二十余年别帝京,重闻天乐不胜情。
旧人唯有何戡在,更与殷勤唱渭城。
我离别京城已经二十多载,今日重闻宫中旧曲,心中无限感慨。当年老相识就只剩下何戡一个,他又殷勤地把《渭城曲》唱起来。
“二十余年别帝京,重闻天乐不胜情”。两句所指自然是大和二年(828年)诗人回到长安的事与情,但这话同时也就告诉了读者“二十余年”前,诗人曾在帝京,并且听过“天乐”。这表明诗人当年并非长安一布衣。一别多年,帝京重返,且又听到熟悉的“天乐”,此时此地,直教诗人情难自已。这“情”的内涵是喜,还是悲,是伤,抑是慨,并没有明确说出,要知道答案,就必须了解诗人“二十余年”前在长安的情况,而后又是怎样“别帝京”的,“别”后这二十多年又是怎么度过的,还有与他一样告“别帝京”的朋友们,又有着怎样的遭遇。这些问题,事实上就是一段“永贞革新”的兴起和失败的历史,保守势力对革新派残酷迫害的历史,这里有包括诗人在内的“二王八司马”的悲剧,还有这些悲剧人物之间的相互激励、相濡以沫的动人的篇章。只有思索回味了这些,读者才能体会到“二十余年别帝京,重闻天乐不胜情”的深沉的内涵,和无限的悲慨。对此,诗人有时也表现得比较明快直率,比如“昔年意气结群英,几度朝回一字行。海北天南零落尽,两人相见洛阳城”(《洛中逢韩七中丞之吴兴口号》)。这是头一年(827年)回长安途中在洛阳遇到韩泰时写的,可见这种悲愤之情,久已郁积于胸,“洛中逢韩七”,“重闻天乐”,都不过是遇事则动、借题发挥而已。

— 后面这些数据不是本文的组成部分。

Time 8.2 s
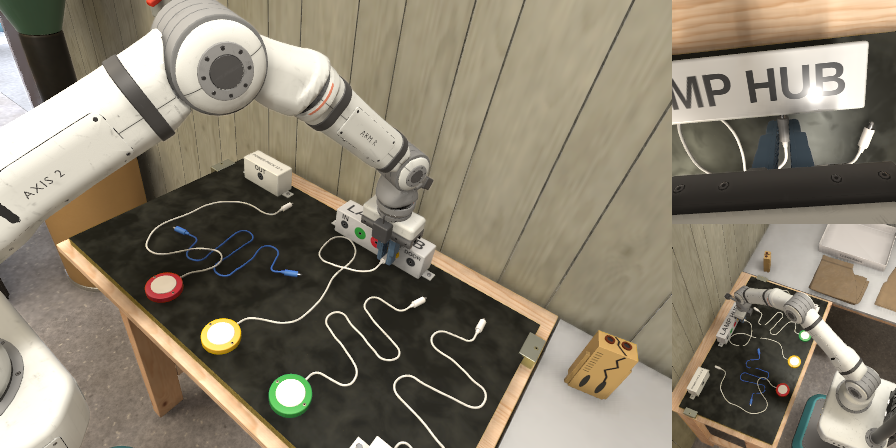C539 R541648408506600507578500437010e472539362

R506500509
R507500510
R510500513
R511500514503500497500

一二两句由今而入昔,思绪万端,言简意丰,情溢于词,而对于全诗来说还只是开始,它给与何戡重逢创造了环境和心理的背景。第三句折转入正题,妙以何戡之在,点出“旧人”之不在,如此情景,则“在”亦悲,“不在”亦悲,无限悲痛,隐于字背。况且唯有的一位旧人何戡,又偏不忘旧事,又为他唱起了当年送别的离歌《渭城曲》——“西出阳关无故人”——可没有人能想到重入长安无故人。何戡一曲,往日的“别帝京”,此时的耆旧凋零,更是齐袭心头,千层浪,万重波。滔滔难平。有人说艺术贵在引人思索,此诗之妙,大概也在于此。
《注解选唐诗》:“不胜情”三字有味,旧人唯有何戡在,见得旧时公卿大夫与己为仇者,今无一存,惟歌妓何戡尚在。
《归田诗话》:(刘禹锡)晚始得还,同辈零落殆尽。有诗云:“昔年意气伍群英,几度朝回一字行。二十年来零落尽,两人相遇洛阳城。”又云:“休唱贞元供奉曲,光时朝士已无多。”又云:“旧人惟有何戡在,更与殷勤唱渭城。”盖自德宗后,历顺、宪、穆、敬、文、武、宣、凡八朝。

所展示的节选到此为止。